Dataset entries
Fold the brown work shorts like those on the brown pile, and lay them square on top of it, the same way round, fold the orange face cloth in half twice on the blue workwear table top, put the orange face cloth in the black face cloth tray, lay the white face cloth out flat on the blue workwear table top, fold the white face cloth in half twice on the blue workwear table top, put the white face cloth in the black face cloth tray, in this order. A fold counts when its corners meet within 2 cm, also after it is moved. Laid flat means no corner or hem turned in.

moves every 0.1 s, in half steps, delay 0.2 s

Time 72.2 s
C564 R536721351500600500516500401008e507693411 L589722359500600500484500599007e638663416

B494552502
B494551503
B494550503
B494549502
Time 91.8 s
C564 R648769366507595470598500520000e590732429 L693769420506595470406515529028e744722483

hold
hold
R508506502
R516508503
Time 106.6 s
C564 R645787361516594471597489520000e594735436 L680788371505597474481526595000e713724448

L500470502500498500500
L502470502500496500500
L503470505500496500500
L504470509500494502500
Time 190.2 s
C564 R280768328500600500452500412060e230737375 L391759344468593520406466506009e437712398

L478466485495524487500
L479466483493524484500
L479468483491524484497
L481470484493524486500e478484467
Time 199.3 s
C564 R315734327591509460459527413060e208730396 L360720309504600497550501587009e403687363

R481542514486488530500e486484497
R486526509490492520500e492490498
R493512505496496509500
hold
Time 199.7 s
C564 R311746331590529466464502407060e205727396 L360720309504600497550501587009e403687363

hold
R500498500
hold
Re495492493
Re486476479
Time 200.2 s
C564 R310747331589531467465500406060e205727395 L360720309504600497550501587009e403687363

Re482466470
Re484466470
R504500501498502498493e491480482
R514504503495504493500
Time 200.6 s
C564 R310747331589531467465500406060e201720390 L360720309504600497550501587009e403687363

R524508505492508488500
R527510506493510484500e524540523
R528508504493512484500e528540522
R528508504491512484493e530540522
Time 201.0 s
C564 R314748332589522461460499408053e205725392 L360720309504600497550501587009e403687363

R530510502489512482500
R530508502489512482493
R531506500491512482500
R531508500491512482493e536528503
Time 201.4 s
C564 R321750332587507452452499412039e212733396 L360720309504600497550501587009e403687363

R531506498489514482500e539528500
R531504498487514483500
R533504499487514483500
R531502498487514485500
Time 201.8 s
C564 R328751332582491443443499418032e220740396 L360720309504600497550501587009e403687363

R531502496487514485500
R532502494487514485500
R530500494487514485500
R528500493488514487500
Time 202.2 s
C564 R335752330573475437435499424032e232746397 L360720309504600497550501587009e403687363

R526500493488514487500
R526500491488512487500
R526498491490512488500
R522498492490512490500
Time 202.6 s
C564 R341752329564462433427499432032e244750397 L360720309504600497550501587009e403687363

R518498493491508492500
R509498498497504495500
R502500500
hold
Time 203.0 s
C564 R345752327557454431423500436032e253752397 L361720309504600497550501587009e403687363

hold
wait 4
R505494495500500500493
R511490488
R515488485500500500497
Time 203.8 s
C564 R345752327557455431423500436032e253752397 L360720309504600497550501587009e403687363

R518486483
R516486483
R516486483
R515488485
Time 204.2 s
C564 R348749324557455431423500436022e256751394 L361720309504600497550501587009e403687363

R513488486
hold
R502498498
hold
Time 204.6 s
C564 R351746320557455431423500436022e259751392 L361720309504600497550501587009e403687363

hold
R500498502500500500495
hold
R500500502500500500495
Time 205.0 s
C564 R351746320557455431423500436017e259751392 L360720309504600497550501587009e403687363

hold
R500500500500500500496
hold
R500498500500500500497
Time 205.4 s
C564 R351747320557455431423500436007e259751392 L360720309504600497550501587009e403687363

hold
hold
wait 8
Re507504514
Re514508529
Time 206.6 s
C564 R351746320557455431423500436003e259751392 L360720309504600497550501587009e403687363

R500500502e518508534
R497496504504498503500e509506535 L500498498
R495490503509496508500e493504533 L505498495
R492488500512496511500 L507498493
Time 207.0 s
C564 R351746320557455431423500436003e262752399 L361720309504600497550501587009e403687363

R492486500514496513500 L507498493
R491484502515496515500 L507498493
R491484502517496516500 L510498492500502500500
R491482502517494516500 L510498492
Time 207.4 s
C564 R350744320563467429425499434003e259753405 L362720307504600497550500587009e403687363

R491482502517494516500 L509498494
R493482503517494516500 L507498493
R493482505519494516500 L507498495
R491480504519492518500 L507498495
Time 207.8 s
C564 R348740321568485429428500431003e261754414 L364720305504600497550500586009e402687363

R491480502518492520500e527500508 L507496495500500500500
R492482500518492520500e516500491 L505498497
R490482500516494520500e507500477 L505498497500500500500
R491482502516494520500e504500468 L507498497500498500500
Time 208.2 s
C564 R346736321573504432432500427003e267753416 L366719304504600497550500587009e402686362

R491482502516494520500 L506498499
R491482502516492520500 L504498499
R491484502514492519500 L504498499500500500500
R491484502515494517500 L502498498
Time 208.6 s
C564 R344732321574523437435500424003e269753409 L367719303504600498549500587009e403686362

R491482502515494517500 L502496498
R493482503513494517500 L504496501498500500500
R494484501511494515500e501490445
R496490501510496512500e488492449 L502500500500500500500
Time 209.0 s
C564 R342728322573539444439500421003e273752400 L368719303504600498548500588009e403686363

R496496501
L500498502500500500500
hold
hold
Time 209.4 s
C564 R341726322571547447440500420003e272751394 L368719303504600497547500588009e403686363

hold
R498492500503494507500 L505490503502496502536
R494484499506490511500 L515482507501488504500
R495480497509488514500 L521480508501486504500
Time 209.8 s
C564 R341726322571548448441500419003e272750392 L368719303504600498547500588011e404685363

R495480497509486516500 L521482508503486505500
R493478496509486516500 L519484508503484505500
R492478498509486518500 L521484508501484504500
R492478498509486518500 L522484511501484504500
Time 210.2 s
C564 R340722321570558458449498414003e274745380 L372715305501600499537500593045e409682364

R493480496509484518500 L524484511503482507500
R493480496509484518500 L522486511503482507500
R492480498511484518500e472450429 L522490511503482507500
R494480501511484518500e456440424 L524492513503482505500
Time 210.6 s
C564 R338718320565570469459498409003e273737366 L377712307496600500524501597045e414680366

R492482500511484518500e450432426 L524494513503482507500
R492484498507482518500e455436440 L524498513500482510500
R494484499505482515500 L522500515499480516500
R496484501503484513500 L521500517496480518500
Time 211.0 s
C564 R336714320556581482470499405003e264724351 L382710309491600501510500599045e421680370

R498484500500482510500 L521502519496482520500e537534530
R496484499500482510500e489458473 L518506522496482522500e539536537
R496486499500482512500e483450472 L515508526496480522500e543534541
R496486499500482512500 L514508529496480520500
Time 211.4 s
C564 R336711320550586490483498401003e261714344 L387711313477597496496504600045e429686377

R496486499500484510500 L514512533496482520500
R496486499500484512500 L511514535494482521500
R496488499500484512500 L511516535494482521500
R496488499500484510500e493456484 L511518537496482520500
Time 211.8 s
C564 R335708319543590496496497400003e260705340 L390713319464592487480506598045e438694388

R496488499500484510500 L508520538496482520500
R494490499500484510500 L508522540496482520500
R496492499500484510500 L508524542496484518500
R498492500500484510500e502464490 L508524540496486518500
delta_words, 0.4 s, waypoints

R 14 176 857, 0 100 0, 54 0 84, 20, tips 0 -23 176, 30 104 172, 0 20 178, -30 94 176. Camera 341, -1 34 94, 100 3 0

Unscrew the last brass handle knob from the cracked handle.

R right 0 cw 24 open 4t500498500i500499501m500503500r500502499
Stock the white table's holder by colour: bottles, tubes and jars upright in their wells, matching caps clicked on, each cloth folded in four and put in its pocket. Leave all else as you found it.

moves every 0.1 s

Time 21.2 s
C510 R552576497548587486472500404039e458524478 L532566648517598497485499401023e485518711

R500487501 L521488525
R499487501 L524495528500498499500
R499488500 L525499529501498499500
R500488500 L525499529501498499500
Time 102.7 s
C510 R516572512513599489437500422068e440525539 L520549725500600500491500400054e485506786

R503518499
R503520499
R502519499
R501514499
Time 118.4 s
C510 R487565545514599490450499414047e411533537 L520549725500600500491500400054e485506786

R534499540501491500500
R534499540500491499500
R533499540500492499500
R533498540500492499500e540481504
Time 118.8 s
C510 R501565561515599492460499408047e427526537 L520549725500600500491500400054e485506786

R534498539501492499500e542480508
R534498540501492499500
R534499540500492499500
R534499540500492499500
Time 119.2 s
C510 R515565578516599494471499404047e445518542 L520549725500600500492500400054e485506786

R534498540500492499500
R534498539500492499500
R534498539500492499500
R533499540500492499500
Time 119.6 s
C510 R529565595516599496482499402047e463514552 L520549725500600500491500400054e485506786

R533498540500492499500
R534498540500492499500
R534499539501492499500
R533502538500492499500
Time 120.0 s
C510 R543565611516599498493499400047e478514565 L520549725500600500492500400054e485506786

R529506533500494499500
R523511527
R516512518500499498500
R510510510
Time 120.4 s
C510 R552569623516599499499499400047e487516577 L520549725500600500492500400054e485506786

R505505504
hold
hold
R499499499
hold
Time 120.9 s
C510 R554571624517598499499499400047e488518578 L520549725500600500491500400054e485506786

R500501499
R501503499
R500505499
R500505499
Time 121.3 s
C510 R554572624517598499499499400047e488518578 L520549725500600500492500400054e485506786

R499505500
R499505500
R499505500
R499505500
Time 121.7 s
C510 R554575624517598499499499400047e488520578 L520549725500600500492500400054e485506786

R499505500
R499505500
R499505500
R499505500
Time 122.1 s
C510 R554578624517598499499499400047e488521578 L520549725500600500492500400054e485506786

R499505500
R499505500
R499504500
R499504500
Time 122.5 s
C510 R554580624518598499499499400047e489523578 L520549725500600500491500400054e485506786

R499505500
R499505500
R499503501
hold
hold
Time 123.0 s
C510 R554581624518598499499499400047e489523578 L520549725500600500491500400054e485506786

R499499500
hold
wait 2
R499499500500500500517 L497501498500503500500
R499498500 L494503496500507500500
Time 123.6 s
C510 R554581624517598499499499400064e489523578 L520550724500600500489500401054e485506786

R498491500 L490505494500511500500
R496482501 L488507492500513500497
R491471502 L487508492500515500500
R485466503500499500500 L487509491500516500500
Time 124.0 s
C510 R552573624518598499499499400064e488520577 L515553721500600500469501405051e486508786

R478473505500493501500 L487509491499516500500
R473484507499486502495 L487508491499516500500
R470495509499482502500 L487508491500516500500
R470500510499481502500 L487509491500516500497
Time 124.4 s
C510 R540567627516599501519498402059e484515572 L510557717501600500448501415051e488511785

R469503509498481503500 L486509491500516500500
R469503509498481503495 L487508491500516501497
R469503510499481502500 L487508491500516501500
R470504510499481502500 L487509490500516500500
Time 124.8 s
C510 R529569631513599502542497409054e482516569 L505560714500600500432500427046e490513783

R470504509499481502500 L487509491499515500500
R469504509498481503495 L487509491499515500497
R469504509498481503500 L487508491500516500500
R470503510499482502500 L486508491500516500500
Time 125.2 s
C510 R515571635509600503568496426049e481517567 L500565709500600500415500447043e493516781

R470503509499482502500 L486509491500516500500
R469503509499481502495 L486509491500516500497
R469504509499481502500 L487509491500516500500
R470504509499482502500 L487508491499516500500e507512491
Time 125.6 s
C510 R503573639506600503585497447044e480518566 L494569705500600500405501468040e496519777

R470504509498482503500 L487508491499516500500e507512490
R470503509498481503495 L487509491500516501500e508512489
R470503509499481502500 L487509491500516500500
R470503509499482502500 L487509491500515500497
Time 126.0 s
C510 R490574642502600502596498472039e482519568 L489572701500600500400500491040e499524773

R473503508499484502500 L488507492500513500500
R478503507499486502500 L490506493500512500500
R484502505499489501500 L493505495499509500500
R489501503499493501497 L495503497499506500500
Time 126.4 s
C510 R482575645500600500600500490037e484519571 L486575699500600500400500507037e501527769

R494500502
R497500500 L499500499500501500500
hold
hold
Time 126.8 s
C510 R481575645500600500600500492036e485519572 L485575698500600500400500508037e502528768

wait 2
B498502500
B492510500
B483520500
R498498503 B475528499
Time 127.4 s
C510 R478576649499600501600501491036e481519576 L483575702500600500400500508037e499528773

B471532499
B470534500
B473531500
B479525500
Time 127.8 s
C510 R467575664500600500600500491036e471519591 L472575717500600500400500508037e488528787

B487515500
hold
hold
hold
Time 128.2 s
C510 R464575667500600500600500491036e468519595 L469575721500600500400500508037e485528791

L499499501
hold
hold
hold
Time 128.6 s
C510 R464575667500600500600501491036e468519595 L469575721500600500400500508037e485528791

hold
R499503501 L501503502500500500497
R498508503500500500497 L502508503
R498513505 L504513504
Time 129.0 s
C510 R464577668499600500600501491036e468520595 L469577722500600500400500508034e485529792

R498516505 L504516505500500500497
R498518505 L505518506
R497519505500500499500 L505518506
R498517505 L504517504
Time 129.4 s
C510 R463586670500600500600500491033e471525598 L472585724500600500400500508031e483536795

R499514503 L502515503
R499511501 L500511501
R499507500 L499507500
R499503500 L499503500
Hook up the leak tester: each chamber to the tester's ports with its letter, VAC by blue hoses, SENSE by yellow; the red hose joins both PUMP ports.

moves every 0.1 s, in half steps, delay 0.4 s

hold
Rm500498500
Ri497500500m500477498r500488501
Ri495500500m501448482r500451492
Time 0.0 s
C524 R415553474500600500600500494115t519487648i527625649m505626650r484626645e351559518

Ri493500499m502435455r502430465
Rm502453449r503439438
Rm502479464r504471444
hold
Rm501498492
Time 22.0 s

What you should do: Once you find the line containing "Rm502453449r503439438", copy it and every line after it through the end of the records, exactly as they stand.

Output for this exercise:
Rm502453449r503439438
Rm502479464r504471444
hold
Rm501498492
Time 22.0 s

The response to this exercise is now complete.